At this point, Loki's been in the US for about six months.  He's more or less got used to the weirdness that is Las Vegas, but he is still very much an outsider in a lot of ways.  And one of those ways is that he's never going to stop thinking certain American hallmarks are just obscene and garish.  But slot machines in every corner of the city?  Yeah, apparently that's just something you get used to.

And it is, and it's weird.

A lot of the first fic was just a love letter to Las Vegas, and the time I spent there being a weirdo table magician.  That's not going to change.  I made a joke on Tumblr about how the real relationship in this series is the unstable, borderline abusive one Loki has with the city, and as I get farther into this, it gets more and more true.  Loki's intense culture shock plays a very big role in his mental state throughout this entire fic, and it's not something I want to shy away from.  That city does something to you.  It's insidious and toxic, but in a way that can be utterly addicting.

I went through so many iterations of how I wanted the fish tank to go, and ultimately decided to just wholesale rip off Penn & Teller.  It's actually a combination of about three tricks in the end, with the way I've got it set up.  At its heart, this routine is their phone booth trick, which is the one I mentioned going wrong in the last chapter, and their shadow puppet routine, where Penn would fail a straight jacket escape and get hanged in the rigging.  Both have the same concept of not being good tricks, and wind up being great tricks because of it.  In the phone booth, Teller drowns on stage while Penn wastes too much time and doesn't notice what's going on.  In Unicorn, Penn gets hanged in a bad straitjacket escape while Teller hijacks the stage to do a comedy shadow puppet routine.  I love both of these, because they fly in the face of how these sorts of routines are supposed to go.  In both instances, the payoff is so shocking and unexpected, because the trick isn't what you thought it was.  In the phone booth, the trick isn't that Penn finds the correct card in the nick of time.  The trick is that the correct card somehow winds up inside Teller's mask after he drowns.  In Unicorn, the trick isn't Penn miraculously escaping.  It's that Penn was never in the rigging in the first place.  Both are wonderful switches, pulled off by incongrous misdirection.  So I wanted to play with that.  Let this ancient, tired trick be something else.  Let it be a switch that comes from nowhere.  Loki doesn't escape, because he's not the dead guy in the box.
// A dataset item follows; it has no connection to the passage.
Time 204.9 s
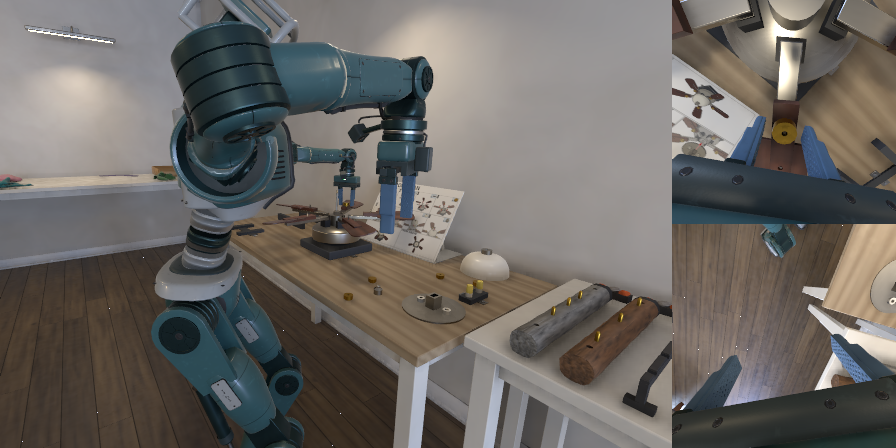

And then there's a sneaky allusion to the box jumper they opened their show with for a while.  Loki and Darcy keep talking about a "black board."  This isn't like a chalkboard you'd find in an old classroom.  It's a technique for making something appear or disappear from a box by obscuring it with a piece of plywood painted black.  With the right lighting, the board is completely invisible to the audience, which can allow a performer to walk across the stage without being seen.  Or, in this case, allow them to switch out performers in a fish tank.

I said in my opening notes that this fic is going to ruin a lot of magic tricks.  And part of that is because there's no way to adequately convey what is effectively a scam via prose.  I can describe what appears to happen for a spectator, but in prose, the magic vanishes.  In prose, anything can happen because I say it happens, whether it's possible or not.  Instead, the magic is how they make their routines work.  With a few exceptions, I'm not actually using anyone's full routines in this series.  I'm taking the tricks and methods I know from various routines and cobbling together something new.  Loki's version of the Milk Can resembles Penn & Tellers by drawing inspiration from it, but their methods and entire routine were completely different.  Putting the performer in a glass box, and then drowning him for a shock payoff is where the similarities end.  The routines I do take from actual people are properly old, and published to be performed as is.  So even if you do go see a stage show, and someone does a similar routine to what I've got in this series, you won't see it performed as I describe it.

Unless someone does Al Baker's breakfast routine.  There's pretty much only one way to do that one.